The Japs readily understood him and consented to be brought to the august presence of Mrs. Balingit. Once in Polo, the Japs recognized they had made a rather embarrassing mistake and apologized by offering him a job as clerk or something. Bal gritted his teeth, spat on the shoes of the three uniformed gorillas and said “Nuts!”

“Oke, oke,” said the Japs and beat an awkward retreat before Bal could really get heated up and real mad. Hiro hito’s bastards were simply lucky that day.

Bal used to make trips to Dagupan where there was a brisk buy-and-sell trade. After some ten trips here, he bundled off his family and opened a drug store at the Catubig Building at the foot of the Quintos (Pantal) Bridge. He selected a spot because he wanted it seen that he had the Japs working for him on sentry duty.

Once settled in Dagupan, he taught at the Blessed Imelda’s Academy, the first male to join the faculty of that girls’ school. He taught at the BIA for two years-for God, for country and for free!

On the first days of liberation, he dusted off his 13 Chevrolet and went on the road distributing whisky to various GI camps. He also set up a distillery in Manaoag with Dr. Fajardo as partner. The joint was operating when the Japs surrendered.

Bal went back to his drug business with greater dedication than ever. He, however, failed to take “proper” advantage of Base M, which was the gold mine for several drug merchants.

For Mrs. Balingit, the drug business is natural. She is a third-generation apothecary in a long line of pharmacists. Her grandfather was among the pioneer pharmacists of the country.

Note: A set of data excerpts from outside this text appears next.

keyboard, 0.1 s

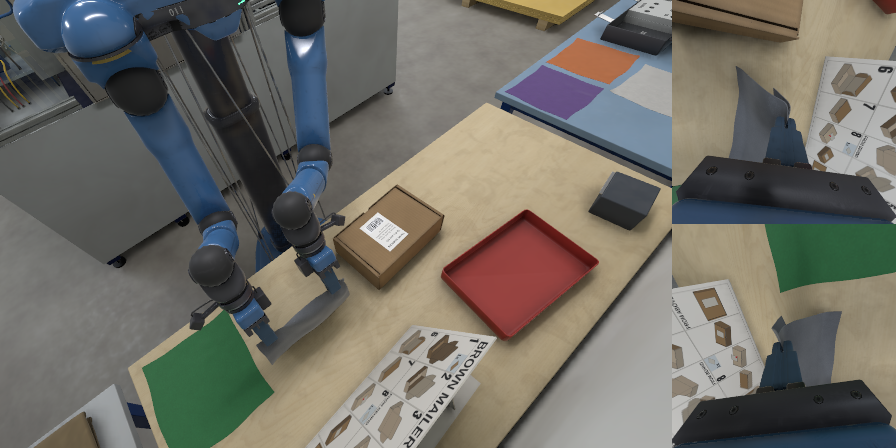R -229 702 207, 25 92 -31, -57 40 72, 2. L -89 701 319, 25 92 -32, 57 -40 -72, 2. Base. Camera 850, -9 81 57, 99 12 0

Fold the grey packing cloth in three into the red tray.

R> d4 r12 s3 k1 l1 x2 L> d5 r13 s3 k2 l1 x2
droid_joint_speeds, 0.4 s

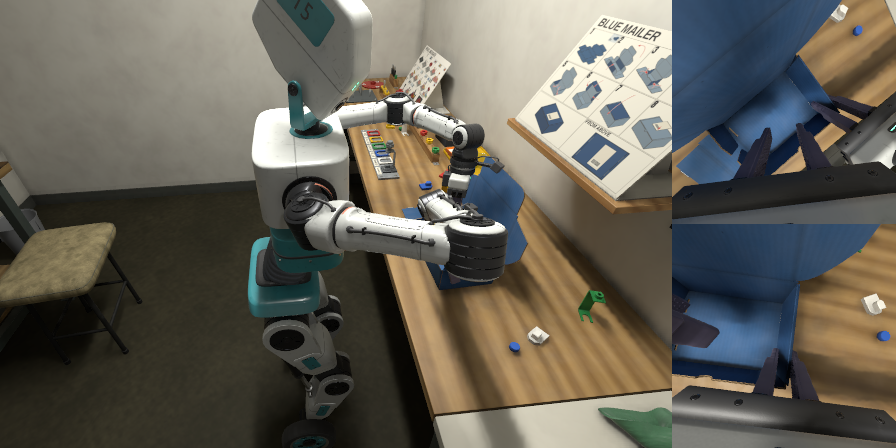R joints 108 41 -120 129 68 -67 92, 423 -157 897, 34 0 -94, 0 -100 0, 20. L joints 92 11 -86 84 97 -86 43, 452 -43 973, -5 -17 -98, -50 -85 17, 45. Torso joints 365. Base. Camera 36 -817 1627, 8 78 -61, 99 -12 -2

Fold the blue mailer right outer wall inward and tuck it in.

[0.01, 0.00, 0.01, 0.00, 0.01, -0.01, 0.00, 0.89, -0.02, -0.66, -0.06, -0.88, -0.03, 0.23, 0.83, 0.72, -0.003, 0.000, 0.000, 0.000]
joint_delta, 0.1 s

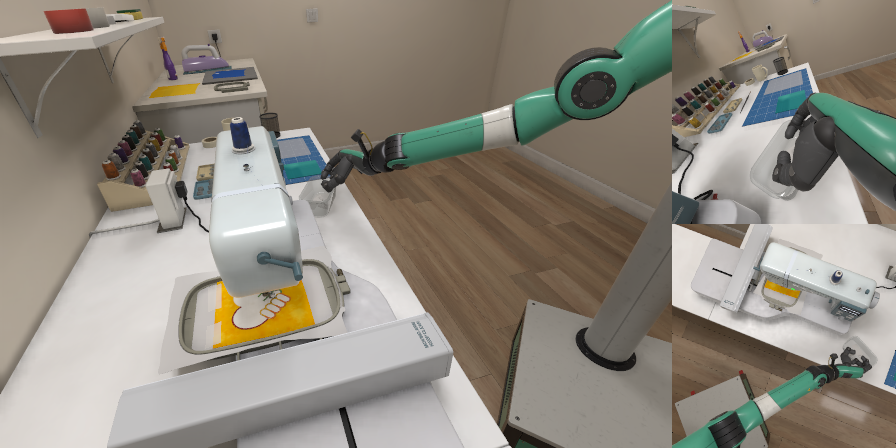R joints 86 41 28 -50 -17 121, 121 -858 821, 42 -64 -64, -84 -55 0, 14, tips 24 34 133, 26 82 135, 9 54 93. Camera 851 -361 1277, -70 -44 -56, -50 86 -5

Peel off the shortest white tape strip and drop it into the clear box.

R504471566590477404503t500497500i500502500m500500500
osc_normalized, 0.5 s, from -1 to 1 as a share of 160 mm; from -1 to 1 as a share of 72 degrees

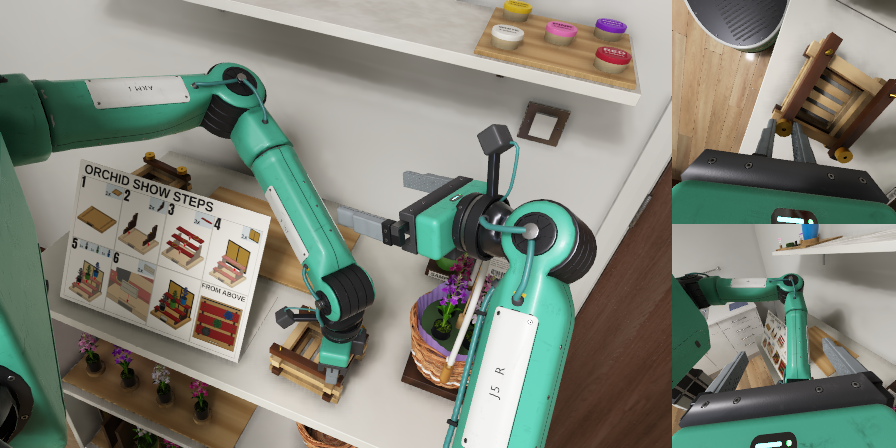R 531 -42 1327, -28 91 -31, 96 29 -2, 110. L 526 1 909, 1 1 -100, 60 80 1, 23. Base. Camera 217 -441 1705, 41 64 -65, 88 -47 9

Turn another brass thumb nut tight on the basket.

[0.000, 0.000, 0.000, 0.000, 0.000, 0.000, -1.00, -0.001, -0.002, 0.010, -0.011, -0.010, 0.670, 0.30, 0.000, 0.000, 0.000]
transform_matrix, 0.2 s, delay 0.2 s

She is the former Otilia Constantino, of prominent Polo, Bulacan family and a UST Pharmacy graduate.

Although both Bal and Tilia are from Luzon, they had to go to Samar in order to meet each other. While Bal was teaching at the St. Vincent’s sometime in 1938, Otilia went to Calbayog for a vacation with relatives residing in that Visayan capital. After over a year of frenzied woes and wooing, Bal won himself a bride. He said in his campaign he had an assist from fifth column. Tilia’s brother was his classmate at the UST.

Today the Baligit drug empire has extended to the northern tips of Luzon. His trucks cover the territory intensively and extensively.

On M. H. Del Pilar Street, almost opposite the Pantranco, stands the 4-storey concrete house that Balingit, Balimento and Curazem built. It is a towering tribute to the intelligence and headwork of the Balingits.

Soft-spoken and always smiling, Bal is a popular guy in all his clubs; the Dagupan Rotary, where he was last year’s treasurer, the Dagupan Golf Club, where he is a “perennial” treasurer, the Knights of Columbus, where he is also a treasurer, and the Dagupan Chamber of Commerce, where he is a board director.